Re: Fun things to do with an MC68EC020....

Post by Dave »

Cool answers everyone. Very enlightening. Thank you.


User avatar
Peter
Font of All Knowledge
Posts: 2003
Joined: Sat Jan 22, 2011 8:47 am

Re: Fun things to do with an MC68EC020....

Post by Peter »

Hi Paul, Nasta, Dave,

since this thread is namend "Fun things to do with an MC68EC020" I have a funny and very unusual idea for you to think about. :idea:

A bit like an intellectual game, but could turn out more practical that it looks at first. Allowing the most simple, yet 32 Bit, QL 68EC020 hardware ever. :D
No dealing with shadow RAM. No need for 32 Bit wide ROM. Easiest OS updates without need for Flash. Most simple address decoding you can imagine. And even supplying mass storage.

1. Simply make all areas 32 BIt wide SRAM except $1C000 to $28000, which you make 8 Bit wide QL style bus.
2. Provide 8 KB of primitive 8 bit ROM somewhere between $1C000 and $20000 (No ROM at $0!)
3. Provide 4 simple I/O pins (3 registered out, one input with pullup) connected to an SD card socket.
4. Place 4 pullups on some specific data lines (and maybe pulldowns on the other data lines)
5. Provide a register that disables SRAM chip select on powerup, and can be set later.

The major trick is: On the first two 32 Bit wide CPU accesses to SRAM area at address $0 and $4, the pullups will "feed" the 68EC020 with an invalid SSP, but meaningful reset vector to a loader in ROM, which then enables SRAM Chip select. The loader sets SSP, fetches the ROM binary (Minerva plus storage driver, e.g. Qubide or QL-SD) from SDHC card, copies it to $0 in SRAM, then loads new SSP from $0 and jumps to the new reset vector at $4.

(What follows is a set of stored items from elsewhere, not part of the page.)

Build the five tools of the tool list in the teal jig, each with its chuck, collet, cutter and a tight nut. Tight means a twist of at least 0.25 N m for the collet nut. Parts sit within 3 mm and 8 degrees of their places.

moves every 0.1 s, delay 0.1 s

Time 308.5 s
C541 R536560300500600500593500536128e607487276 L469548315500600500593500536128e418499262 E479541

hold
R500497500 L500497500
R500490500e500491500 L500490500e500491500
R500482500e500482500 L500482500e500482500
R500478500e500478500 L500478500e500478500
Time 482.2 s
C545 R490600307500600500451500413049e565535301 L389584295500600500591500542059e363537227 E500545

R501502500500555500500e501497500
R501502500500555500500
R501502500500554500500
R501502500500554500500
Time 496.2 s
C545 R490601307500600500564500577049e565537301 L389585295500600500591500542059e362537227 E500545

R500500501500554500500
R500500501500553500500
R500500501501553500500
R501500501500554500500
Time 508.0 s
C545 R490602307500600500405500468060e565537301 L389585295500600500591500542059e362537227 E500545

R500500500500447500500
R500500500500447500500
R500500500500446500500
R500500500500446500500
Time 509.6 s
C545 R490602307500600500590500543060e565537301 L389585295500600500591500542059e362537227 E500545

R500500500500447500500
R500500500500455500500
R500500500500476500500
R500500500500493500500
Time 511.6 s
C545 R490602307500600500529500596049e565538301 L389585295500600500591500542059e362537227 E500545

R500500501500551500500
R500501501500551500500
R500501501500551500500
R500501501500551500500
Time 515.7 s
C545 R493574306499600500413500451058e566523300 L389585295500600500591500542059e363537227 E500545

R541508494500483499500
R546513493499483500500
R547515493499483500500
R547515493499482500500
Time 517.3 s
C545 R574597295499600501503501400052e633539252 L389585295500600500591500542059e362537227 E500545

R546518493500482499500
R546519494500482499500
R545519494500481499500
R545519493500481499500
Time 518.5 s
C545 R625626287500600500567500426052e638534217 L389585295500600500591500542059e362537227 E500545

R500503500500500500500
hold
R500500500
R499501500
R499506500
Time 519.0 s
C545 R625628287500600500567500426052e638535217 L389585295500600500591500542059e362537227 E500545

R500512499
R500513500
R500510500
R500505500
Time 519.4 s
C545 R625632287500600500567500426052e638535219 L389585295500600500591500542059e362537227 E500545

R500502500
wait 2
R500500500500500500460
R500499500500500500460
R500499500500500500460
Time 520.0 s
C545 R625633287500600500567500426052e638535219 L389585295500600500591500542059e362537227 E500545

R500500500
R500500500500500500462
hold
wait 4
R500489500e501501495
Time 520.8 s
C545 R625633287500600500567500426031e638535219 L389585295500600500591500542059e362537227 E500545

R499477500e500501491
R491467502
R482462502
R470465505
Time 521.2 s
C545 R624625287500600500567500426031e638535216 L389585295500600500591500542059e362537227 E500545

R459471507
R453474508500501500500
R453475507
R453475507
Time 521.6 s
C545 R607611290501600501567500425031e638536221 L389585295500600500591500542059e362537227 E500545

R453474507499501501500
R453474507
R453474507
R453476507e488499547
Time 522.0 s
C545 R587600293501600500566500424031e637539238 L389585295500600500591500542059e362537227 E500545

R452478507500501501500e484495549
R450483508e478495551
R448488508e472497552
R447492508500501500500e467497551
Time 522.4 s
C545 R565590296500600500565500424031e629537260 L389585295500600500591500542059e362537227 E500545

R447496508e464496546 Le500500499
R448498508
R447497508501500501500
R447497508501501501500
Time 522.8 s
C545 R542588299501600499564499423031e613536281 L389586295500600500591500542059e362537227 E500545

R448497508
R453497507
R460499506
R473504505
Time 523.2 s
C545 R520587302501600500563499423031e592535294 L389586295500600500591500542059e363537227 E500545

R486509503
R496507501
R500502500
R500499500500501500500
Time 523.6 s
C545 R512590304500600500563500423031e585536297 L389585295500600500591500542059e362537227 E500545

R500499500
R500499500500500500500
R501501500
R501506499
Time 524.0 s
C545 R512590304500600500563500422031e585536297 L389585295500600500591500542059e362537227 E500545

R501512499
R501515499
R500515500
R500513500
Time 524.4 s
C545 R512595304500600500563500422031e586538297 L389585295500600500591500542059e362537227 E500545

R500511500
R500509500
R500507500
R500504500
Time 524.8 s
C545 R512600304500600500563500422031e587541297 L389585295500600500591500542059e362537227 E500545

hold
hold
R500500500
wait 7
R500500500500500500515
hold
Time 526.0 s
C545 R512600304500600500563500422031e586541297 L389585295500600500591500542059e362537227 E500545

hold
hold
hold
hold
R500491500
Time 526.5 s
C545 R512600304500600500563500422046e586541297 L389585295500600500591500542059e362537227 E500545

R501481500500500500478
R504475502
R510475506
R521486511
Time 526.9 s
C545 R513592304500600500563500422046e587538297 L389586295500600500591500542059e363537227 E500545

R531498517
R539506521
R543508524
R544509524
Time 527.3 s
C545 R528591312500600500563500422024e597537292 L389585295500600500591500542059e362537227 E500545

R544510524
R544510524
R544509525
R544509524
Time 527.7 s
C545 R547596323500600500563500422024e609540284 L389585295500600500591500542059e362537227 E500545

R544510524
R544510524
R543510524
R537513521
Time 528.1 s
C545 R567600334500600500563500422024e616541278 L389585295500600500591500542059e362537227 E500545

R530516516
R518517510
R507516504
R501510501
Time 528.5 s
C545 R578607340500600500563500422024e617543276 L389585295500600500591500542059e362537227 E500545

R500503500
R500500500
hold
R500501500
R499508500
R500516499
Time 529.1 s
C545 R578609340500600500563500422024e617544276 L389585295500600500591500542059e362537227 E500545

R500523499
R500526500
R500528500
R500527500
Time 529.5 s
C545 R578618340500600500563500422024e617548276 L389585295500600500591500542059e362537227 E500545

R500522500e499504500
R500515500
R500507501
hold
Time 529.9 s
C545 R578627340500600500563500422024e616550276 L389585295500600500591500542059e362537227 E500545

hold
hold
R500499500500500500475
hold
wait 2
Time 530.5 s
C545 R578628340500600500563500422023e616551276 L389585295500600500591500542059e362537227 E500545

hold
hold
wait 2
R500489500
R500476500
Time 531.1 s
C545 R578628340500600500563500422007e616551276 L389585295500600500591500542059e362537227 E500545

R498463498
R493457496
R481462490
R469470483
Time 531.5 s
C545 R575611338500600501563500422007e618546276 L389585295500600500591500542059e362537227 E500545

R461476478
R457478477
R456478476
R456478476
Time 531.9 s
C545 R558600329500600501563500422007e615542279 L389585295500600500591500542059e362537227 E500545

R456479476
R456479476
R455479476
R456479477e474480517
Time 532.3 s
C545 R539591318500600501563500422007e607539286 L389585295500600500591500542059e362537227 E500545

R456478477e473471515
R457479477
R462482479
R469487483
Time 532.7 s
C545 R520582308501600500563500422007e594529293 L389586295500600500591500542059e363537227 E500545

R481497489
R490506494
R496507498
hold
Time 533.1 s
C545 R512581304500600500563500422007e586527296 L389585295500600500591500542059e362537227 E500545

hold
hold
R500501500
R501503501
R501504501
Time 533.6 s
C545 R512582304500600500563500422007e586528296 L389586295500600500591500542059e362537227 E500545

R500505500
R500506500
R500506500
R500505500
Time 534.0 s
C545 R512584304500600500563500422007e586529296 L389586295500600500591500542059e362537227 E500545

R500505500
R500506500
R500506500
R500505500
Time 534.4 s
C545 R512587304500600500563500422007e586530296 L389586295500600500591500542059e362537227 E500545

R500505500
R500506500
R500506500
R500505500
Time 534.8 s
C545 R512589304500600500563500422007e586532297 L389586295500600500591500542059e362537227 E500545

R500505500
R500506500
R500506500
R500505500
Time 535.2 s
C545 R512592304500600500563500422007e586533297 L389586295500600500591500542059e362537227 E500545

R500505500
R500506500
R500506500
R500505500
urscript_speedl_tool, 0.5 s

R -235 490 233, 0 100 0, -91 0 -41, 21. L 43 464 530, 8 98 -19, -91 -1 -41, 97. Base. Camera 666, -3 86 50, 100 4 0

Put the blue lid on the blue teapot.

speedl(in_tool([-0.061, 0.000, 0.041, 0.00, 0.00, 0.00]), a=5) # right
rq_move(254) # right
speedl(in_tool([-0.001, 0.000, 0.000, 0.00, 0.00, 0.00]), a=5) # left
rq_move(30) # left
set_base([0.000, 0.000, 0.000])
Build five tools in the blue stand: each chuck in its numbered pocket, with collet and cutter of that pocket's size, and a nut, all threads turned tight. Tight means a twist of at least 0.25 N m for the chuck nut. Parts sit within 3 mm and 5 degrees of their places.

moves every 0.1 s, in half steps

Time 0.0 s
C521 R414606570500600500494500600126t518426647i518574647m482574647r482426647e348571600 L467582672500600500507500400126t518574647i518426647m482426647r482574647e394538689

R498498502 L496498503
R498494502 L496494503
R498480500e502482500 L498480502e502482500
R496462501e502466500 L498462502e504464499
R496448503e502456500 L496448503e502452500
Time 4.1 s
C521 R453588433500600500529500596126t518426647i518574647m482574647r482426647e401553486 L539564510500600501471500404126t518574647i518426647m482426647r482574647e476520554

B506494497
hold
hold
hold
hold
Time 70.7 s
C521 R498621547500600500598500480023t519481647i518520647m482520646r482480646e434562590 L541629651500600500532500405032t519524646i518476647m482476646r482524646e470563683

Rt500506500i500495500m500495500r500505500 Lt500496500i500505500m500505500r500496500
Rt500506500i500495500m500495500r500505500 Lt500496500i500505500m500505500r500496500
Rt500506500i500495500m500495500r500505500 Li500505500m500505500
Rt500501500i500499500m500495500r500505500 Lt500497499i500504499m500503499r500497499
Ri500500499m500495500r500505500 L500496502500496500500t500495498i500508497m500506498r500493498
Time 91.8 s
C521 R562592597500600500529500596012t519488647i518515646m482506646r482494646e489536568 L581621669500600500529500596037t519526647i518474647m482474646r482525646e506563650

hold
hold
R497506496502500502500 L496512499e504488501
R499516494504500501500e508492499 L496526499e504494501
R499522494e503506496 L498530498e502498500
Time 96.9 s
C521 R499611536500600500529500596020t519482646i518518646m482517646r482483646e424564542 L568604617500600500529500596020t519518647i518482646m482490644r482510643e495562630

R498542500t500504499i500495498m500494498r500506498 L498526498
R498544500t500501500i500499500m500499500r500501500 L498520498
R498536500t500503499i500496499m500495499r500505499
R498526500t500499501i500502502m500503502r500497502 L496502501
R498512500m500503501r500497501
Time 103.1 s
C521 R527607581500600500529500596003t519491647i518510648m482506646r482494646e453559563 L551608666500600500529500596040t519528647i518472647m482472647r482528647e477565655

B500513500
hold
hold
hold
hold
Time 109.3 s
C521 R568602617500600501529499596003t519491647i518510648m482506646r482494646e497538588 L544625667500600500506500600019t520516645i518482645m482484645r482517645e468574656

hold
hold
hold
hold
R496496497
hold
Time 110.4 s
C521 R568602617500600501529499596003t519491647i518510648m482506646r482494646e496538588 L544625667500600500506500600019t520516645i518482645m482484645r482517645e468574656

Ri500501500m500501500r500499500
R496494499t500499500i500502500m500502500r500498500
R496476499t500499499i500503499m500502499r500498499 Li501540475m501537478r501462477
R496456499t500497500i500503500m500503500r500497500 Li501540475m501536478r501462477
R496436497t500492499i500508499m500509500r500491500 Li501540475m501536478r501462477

Did I miss something? What do you think? :D
Peter
Last edited by Peter on Fri Mar 17, 2017 11:54 am, edited 1 time in total.


User avatar
Peter
Font of All Knowledge
Posts: 2003
Joined: Sat Jan 22, 2011 8:47 am

Re: Fun things to do with an MC68EC020....

Post by Peter »

PS: Even if you leave it at QL clock speed for simplicity, I estimate that system would be as fast as a Gold Card.


User avatar
tofro
Font of All Knowledge
Posts: 2702
Joined: Sun Feb 13, 2011 10:53 pm
Location: SW Germany

Re: Fun things to do with an MC68EC020....

Post by tofro »

Peter wrote: The major trick is: On the first two 32 Bit wide CPU accesses to SRAM area at address $0 and $4, the pullups will "feed" the 68EC020 with an invalid SSP, but meaningful reset vector to a loader in ROM, which then enables SRAM Chip select. The loader sets SSP, fetches the ROM binary (Minerva plus storage driver, e.g. Qubide or QL-SD) from SDHC card, copies it to $0 in SRAM, then loads new SSP from $0 and jumps to the new reset vector at $4.
Peter,

I've seen a design from a russian guy who pushed the 68020 that had RAM at $0 in 8-Bit fetch mode on reset using an AVR , did override the clock with a port line and quasi single-step fed the reset stack and address into the M68k using some other AVR port lines, simply living with the bus collisions. And, apparently, that worked...

Tobias


ʎɐqǝ ɯoɹɟ ǝq oʇ ƃuᴉoƃ ʇou sᴉ pɹɐoqʎǝʞ ʇxǝu ʎɯ 'ɹɐǝp ɥO
Nasta
Gold Card
Posts: 443
Joined: Sun Feb 12, 2012 2:02 am
Location: Zapresic, Croatia

Re: Fun things to do with an MC68EC020....

Post by Nasta »

This is basically how the SGC works, but it manipulates the decoder. Without some sort of mechanism like this, it is impossible to implement different OS's because the exception vectors and vectored OS routines need to be changed when the OS is changed. There are many mechanisms to implement this. As far as I know, the GC/CGS does this by initially decoding it's on-board ROM at address 0, where the initial PC points to an alias of the same ROM where it will always be once the system starts. In other words, it disables it's address decoding and just aliases the ROM all over the address map.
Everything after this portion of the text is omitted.